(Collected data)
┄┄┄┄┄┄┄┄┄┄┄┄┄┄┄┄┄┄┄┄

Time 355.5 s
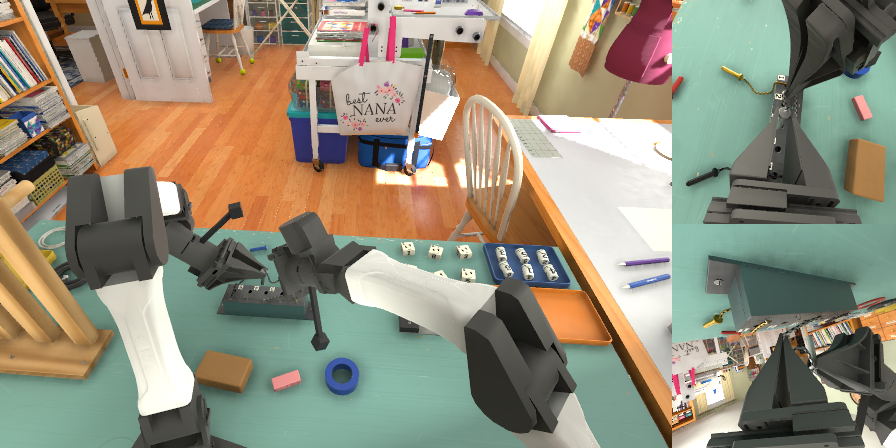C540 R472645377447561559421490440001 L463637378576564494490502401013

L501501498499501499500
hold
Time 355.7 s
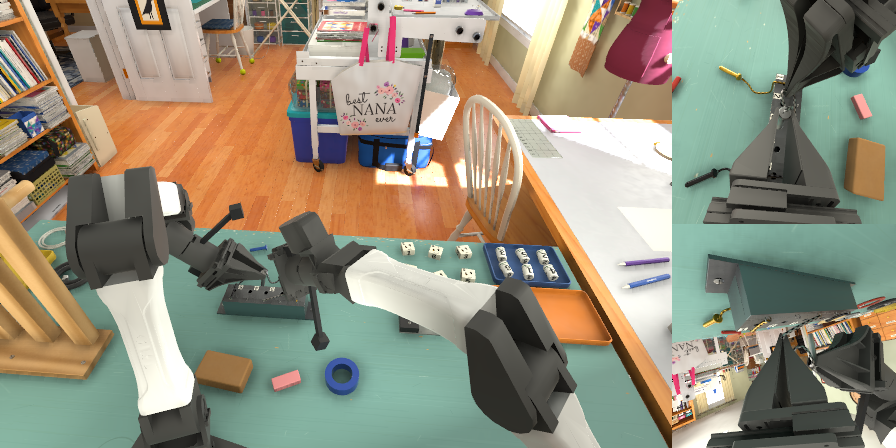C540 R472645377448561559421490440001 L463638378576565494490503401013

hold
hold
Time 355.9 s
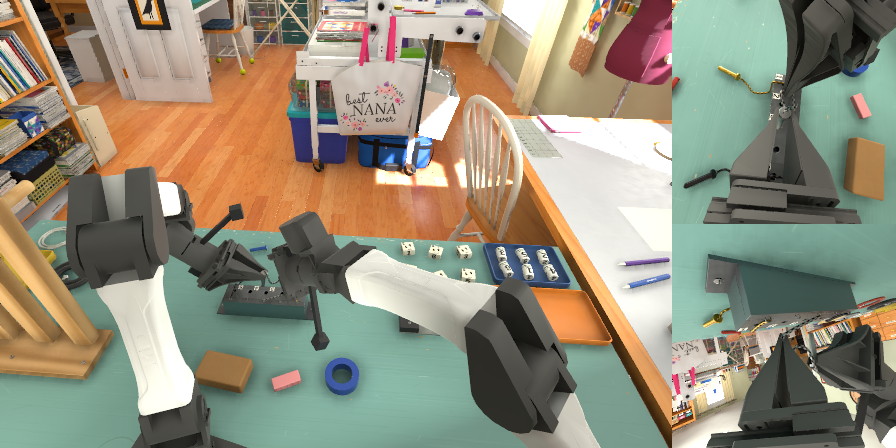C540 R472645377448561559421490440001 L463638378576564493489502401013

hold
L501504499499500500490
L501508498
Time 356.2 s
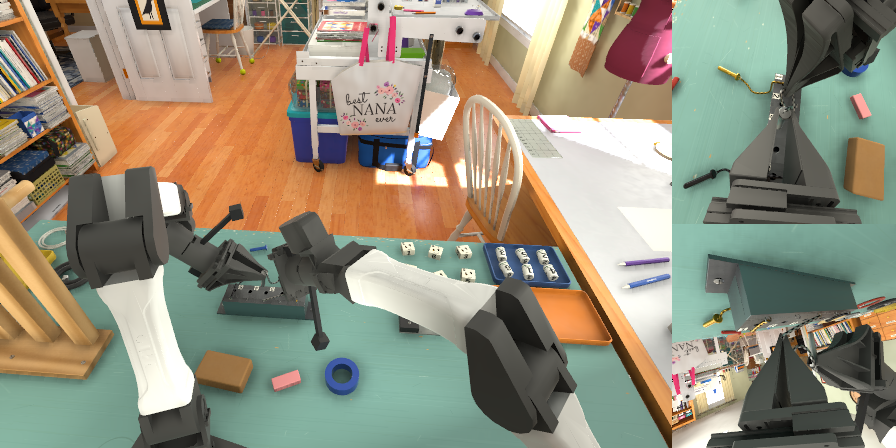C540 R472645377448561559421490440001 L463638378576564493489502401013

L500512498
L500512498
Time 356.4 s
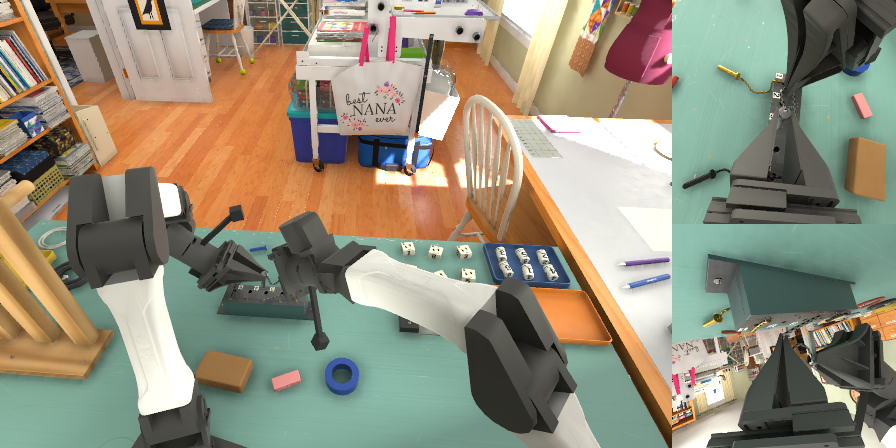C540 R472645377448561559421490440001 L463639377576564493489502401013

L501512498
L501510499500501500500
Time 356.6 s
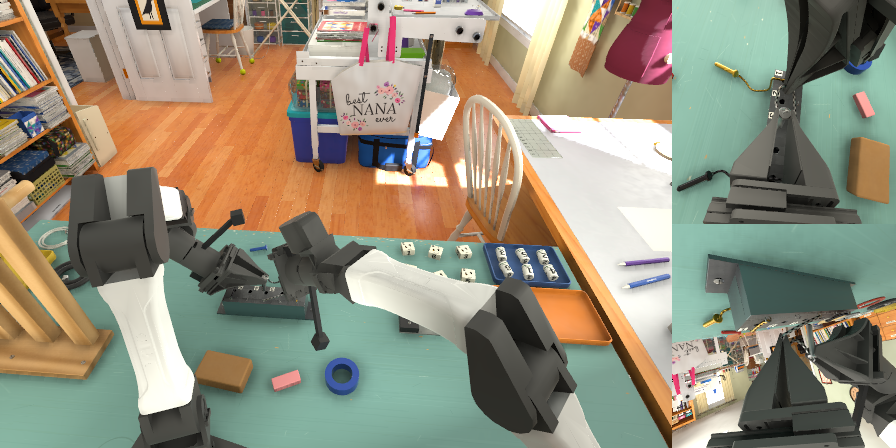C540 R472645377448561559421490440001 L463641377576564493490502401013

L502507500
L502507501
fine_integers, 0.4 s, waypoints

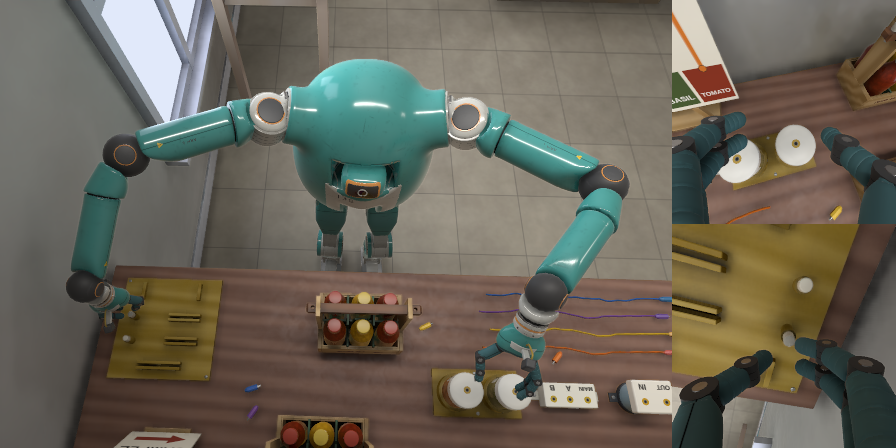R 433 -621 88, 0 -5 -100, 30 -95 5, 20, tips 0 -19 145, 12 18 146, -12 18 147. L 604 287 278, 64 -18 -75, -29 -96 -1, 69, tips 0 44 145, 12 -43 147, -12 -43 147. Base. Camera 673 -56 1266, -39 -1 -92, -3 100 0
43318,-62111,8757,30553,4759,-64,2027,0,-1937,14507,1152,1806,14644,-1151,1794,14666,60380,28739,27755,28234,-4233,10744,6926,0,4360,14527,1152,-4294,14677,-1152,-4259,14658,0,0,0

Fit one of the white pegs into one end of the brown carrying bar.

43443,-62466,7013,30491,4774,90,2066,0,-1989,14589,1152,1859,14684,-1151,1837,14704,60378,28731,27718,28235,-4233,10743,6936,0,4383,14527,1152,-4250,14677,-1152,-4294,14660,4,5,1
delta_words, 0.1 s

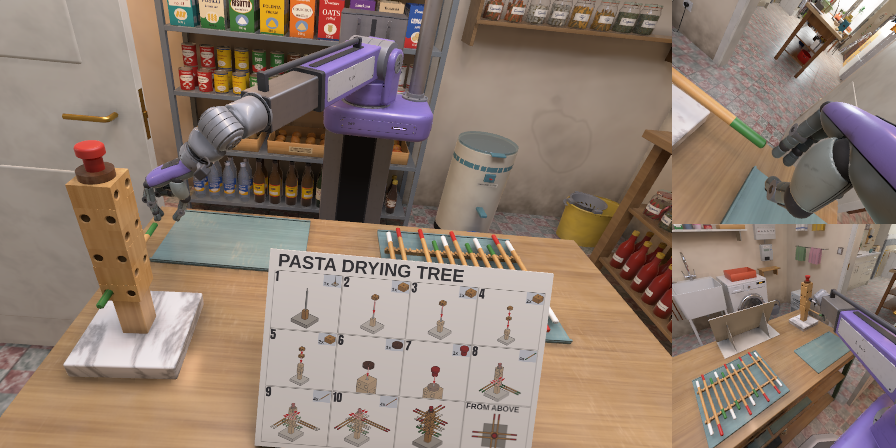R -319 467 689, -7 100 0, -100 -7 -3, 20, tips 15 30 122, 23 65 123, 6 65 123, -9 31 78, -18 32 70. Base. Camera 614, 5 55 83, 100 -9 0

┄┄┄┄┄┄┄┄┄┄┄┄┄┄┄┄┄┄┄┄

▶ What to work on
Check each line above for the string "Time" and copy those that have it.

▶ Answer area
Time 355.5 s
Time 355.7 s
Time 355.9 s
Time 356.2 s
Time 356.4 s
Time 356.6 s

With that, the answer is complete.